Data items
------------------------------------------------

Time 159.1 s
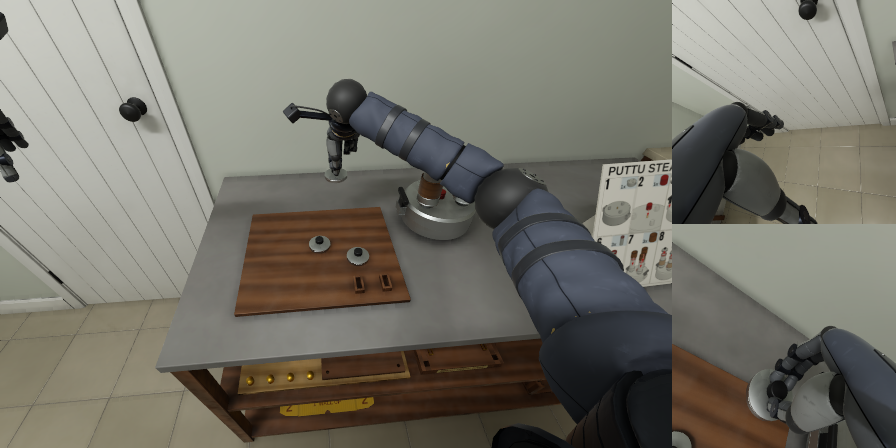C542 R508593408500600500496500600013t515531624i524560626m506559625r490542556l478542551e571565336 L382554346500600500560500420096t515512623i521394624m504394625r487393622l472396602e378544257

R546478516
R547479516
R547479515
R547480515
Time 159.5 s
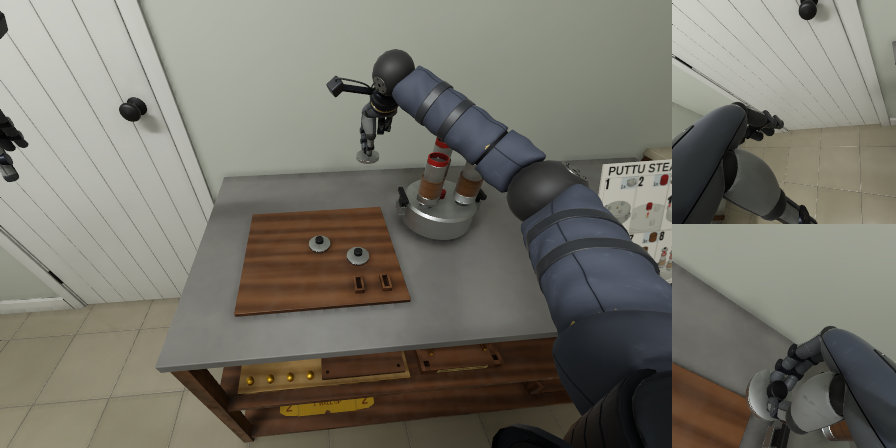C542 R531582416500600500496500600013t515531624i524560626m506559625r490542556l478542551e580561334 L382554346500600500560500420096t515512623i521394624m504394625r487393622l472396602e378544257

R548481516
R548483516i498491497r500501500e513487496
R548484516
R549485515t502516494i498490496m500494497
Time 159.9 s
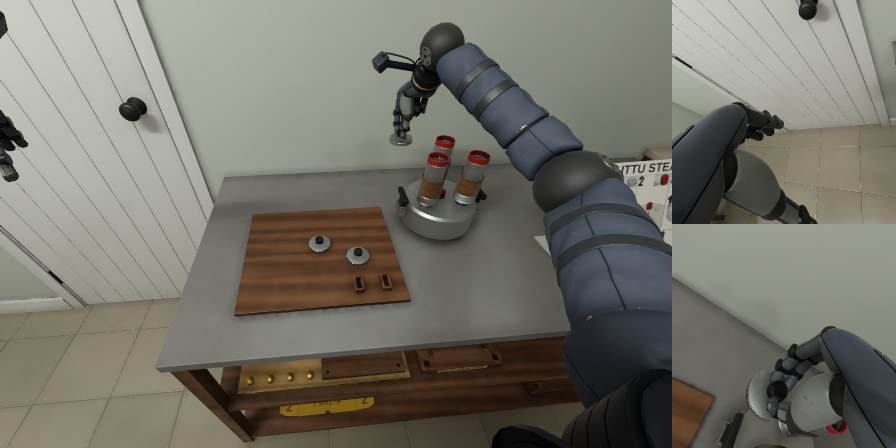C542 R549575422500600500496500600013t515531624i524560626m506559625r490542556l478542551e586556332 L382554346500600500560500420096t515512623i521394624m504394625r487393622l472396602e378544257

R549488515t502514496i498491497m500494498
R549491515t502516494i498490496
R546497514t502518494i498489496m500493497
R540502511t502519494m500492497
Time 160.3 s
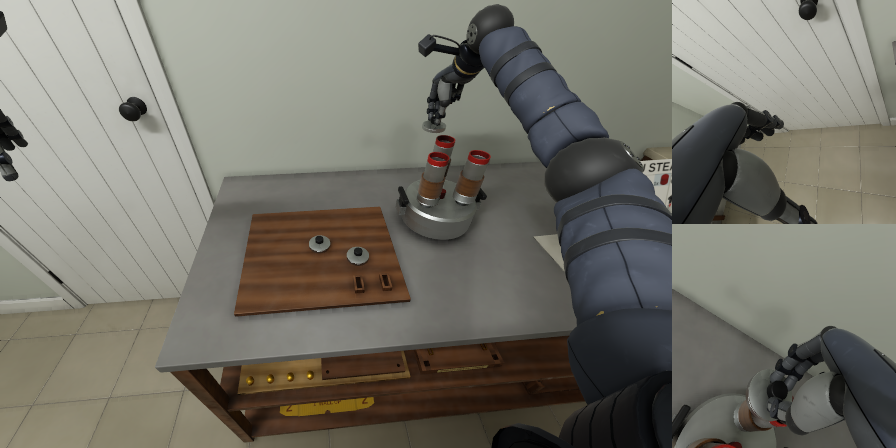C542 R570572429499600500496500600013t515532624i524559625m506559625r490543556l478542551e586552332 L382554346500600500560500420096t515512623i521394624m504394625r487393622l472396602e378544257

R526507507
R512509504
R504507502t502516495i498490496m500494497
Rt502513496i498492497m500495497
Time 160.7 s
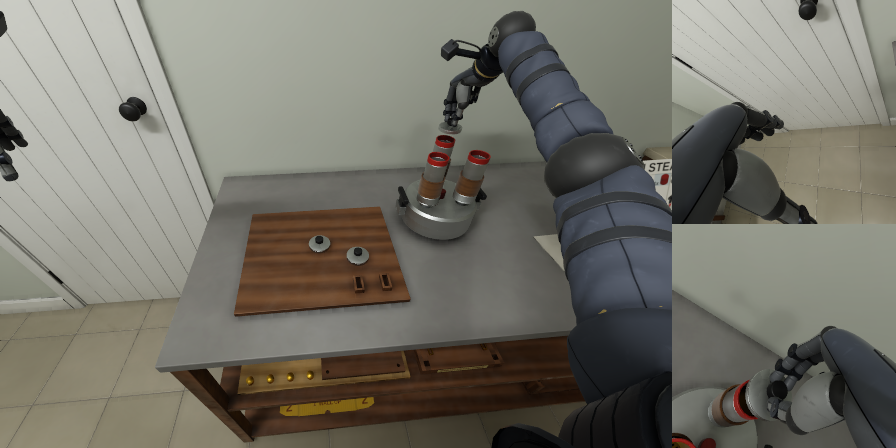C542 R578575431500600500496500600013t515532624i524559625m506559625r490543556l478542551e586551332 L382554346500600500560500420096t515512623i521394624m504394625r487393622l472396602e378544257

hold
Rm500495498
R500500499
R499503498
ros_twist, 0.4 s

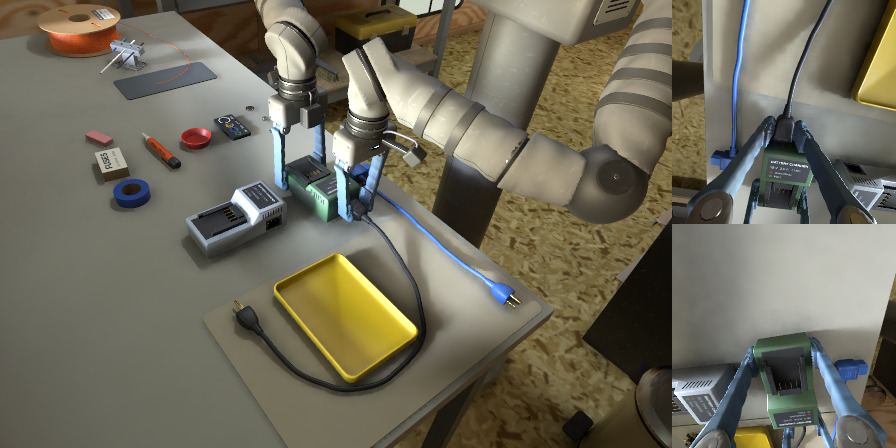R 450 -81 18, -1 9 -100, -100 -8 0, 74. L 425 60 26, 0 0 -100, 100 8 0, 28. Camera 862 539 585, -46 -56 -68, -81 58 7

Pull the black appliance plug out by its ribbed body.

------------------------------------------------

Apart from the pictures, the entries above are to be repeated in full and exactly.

Time 159.1 s
C542 R508593408500600500496500600013t515531624i524560626m506559625r490542556l478542551e571565336 L382554346500600500560500420096t515512623i521394624m504394625r487393622l472396602e378544257

R546478516
R547479516
R547479515
R547480515
Time 159.5 s
C542 R531582416500600500496500600013t515531624i524560626m506559625r490542556l478542551e580561334 L382554346500600500560500420096t515512623i521394624m504394625r487393622l472396602e378544257

R548481516
R548483516i498491497r500501500e513487496
R548484516
R549485515t502516494i498490496m500494497
Time 159.9 s
C542 R549575422500600500496500600013t515531624i524560626m506559625r490542556l478542551e586556332 L382554346500600500560500420096t515512623i521394624m504394625r487393622l472396602e378544257

R549488515t502514496i498491497m500494498
R549491515t502516494i498490496
R546497514t502518494i498489496m500493497
R540502511t502519494m500492497
Time 160.3 s
C542 R570572429499600500496500600013t515532624i524559625m506559625r490543556l478542551e586552332 L382554346500600500560500420096t515512623i521394624m504394625r487393622l472396602e378544257

R526507507
R512509504
R504507502t502516495i498490496m500494497
Rt502513496i498492497m500495497
Time 160.7 s
C542 R578575431500600500496500600013t515532624i524559625m506559625r490543556l478542551e586551332 L382554346500600500560500420096t515512623i521394624m504394625r487393622l472396602e378544257

hold
Rm500495498
R500500499
R499503498
ros_twist, 0.4 s

R 450 -81 18, -1 9 -100, -100 -8 0, 74. L 425 60 26, 0 0 -100, 100 8 0, 28. Camera 862 539 585, -46 -56 -68, -81 58 7

Pull the black appliance plug out by its ribbed body.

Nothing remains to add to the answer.